It's a quaint custom we get a glimpse of in I Samuel, a relic from a distant past, something inconceivable to us moderns: the idea that Hannah and her husband should offer their first-born child to the priesthood in exchange for God giving them a child. Well, it's just... un-American, I tell you. We want to say, "Shouldn't the boy himself have some say about what he will be when he grows up and how he will serve God? He might want to be a shepherd or a tentmaker, or something the world needs even more - an honest politician. Why should he be thrown into the temple and raised to be a priest against his will? Isn't that just complicating things for him all his life as to who's the one calling him-God or his mother?"

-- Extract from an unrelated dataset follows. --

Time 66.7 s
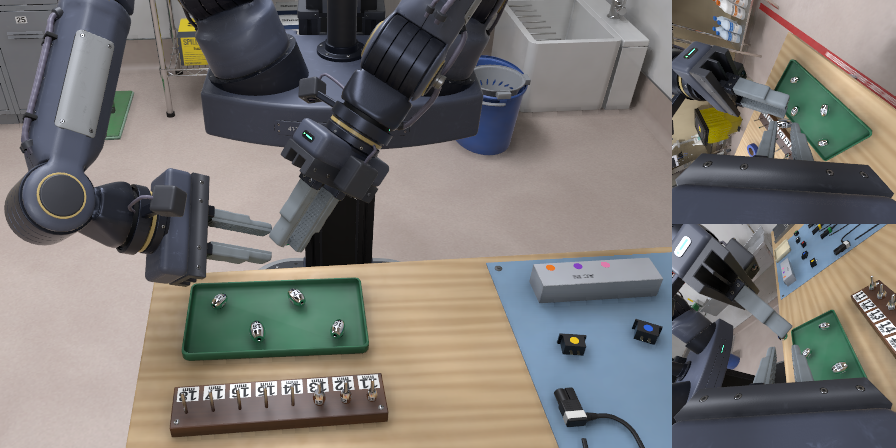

Well, maybe. But let's look at the other side of the coin. Work with me here. Would you agree that the most important priority in time and eternity is the kingdom of God? And would you agree that the church is the chief agent of the kingdom in this life? And would you agree that the church thrives when it has many and able servants of the word of God to equip and enable the ministry of all the people of God? And would you agree that God would not leave the church without the leadership necessary for it to be at its best in the world?
If you answered yes to all these questions, then you must believe that God has called enough men and women in our time to serve as vocational ministers in our churches, right? All right, then. Why is it that only about five percent of Christian ministers in all Protestant denominations in North America today are under the age of 35? Is God planning an ensmallment campaign for the church of the 21st century? Has God quit calling people into the ministry, or did we hear Willie Nelson wrong? Did he really sing: "Mama, don't let your babies grow up to be preachers. Don't let 'em drink grape juice and baptize old drunks. Let 'em be doctors and lawyers and such." Well, judging by the number of young people applying to law school and medical school compared to divinity school, we're doing a pretty good job of directing our kids away from the ministry.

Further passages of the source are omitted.